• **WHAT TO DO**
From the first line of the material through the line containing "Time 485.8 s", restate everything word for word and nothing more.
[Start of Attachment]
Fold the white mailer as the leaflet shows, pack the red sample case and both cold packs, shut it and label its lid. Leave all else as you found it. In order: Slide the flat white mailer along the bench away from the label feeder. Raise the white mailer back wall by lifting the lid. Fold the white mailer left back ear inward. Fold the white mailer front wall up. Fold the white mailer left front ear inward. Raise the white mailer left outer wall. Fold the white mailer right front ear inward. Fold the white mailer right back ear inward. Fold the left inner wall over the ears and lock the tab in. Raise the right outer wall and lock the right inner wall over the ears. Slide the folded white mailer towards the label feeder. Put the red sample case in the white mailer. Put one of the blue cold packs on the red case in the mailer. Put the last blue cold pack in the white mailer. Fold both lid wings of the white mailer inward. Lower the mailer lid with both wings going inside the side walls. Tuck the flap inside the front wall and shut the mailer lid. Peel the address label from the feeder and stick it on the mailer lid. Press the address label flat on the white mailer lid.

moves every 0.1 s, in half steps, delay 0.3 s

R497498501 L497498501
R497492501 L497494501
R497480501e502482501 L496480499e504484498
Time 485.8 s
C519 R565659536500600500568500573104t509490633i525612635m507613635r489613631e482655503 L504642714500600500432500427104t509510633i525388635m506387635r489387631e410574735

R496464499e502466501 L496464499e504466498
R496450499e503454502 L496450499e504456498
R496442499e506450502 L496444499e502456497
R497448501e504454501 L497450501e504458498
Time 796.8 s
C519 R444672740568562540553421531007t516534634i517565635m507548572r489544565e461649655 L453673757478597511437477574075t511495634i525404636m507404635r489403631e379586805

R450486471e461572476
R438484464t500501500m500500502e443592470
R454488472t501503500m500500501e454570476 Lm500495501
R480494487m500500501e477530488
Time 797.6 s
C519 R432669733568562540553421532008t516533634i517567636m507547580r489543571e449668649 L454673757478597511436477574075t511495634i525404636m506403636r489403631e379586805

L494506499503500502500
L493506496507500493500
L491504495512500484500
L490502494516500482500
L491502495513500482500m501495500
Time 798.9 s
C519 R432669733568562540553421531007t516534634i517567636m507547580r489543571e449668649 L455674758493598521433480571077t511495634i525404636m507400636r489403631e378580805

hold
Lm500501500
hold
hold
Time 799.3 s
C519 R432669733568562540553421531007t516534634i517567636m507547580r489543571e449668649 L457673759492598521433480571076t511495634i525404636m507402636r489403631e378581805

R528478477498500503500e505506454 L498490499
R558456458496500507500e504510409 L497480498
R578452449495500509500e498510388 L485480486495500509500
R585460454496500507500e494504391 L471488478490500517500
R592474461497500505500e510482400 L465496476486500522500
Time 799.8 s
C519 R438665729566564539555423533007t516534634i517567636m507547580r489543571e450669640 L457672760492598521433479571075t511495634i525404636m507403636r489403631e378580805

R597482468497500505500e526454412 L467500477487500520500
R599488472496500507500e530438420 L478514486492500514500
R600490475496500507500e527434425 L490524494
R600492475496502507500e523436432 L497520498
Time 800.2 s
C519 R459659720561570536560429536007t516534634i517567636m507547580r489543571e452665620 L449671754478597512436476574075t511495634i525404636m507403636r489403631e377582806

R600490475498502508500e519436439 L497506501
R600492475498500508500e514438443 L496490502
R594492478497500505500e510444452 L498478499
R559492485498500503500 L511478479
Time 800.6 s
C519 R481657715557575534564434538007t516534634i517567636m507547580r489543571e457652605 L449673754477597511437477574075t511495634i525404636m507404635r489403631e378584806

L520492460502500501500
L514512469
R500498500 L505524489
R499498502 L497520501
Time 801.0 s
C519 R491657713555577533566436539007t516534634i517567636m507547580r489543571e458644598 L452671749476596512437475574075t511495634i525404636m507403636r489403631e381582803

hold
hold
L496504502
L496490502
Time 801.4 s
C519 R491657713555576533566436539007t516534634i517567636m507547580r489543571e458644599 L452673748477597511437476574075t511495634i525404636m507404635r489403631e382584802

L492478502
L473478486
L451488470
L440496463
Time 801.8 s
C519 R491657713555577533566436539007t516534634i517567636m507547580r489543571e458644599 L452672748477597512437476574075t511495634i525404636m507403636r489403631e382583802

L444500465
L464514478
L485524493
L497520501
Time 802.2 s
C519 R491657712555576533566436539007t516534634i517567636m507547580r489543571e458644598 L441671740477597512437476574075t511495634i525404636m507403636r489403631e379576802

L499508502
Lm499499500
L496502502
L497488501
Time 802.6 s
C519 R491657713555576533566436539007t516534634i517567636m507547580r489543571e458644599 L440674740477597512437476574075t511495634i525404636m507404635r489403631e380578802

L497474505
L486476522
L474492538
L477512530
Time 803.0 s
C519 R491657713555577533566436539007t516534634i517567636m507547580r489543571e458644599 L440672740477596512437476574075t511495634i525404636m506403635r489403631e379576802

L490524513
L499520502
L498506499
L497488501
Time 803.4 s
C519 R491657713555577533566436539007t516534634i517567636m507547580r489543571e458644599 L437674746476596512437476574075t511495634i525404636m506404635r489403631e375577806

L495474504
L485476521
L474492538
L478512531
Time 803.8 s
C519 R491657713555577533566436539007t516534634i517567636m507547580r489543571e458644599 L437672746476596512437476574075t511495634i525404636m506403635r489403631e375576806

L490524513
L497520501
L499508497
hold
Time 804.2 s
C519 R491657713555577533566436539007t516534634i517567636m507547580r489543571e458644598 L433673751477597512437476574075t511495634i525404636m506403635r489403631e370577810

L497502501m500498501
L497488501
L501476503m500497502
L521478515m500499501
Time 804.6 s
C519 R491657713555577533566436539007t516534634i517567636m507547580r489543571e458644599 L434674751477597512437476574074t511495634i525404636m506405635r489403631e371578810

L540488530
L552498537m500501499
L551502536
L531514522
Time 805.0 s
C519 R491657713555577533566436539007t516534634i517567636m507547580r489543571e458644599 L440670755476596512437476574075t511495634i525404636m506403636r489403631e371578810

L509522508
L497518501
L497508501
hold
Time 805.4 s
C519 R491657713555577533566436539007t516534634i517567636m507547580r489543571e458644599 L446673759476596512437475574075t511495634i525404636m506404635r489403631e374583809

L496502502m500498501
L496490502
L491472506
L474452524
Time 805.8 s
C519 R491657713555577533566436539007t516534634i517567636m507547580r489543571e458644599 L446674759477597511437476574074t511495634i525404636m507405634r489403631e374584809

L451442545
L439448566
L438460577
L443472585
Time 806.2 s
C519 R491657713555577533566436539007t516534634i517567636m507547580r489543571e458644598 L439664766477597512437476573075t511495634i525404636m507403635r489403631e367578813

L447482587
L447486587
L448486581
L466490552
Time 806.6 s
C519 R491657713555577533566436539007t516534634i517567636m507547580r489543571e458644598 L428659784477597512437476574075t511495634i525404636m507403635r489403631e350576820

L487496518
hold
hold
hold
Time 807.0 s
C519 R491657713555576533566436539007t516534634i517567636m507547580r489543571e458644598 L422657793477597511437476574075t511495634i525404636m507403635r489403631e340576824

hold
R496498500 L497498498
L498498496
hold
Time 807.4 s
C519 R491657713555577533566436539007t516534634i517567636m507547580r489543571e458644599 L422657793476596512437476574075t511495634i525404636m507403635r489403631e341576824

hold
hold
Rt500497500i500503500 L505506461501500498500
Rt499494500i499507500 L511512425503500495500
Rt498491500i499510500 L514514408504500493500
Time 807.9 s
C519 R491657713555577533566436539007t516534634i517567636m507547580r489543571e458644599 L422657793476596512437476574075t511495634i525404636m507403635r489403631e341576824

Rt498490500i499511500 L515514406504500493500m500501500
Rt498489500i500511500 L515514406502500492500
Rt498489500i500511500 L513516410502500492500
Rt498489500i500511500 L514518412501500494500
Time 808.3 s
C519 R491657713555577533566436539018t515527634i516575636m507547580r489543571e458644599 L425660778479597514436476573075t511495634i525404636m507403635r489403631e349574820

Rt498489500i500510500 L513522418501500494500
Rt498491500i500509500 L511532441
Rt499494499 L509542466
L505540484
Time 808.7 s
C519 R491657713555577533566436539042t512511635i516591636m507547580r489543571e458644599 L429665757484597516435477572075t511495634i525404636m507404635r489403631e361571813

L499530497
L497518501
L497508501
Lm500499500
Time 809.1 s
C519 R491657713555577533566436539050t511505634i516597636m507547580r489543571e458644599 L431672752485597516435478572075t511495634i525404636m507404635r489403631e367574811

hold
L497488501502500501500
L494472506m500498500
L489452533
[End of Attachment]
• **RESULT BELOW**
Fold the white mailer as the leaflet shows, pack the red sample case and both cold packs, shut it and label its lid. Leave all else as you found it. In order: Slide the flat white mailer along the bench away from the label feeder. Raise the white mailer back wall by lifting the lid. Fold the white mailer left back ear inward. Fold the white mailer front wall up. Fold the white mailer left front ear inward. Raise the white mailer left outer wall. Fold the white mailer right front ear inward. Fold the white mailer right back ear inward. Fold the left inner wall over the ears and lock the tab in. Raise the right outer wall and lock the right inner wall over the ears. Slide the folded white mailer towards the label feeder. Put the red sample case in the white mailer. Put one of the blue cold packs on the red case in the mailer. Put the last blue cold pack in the white mailer. Fold both lid wings of the white mailer inward. Lower the mailer lid with both wings going inside the side walls. Tuck the flap inside the front wall and shut the mailer lid. Peel the address label from the feeder and stick it on the mailer lid. Press the address label flat on the white mailer lid.

moves every 0.1 s, in half steps, delay 0.3 s

R497498501 L497498501
R497492501 L497494501
R497480501e502482501 L496480499e504484498
Time 485.8 s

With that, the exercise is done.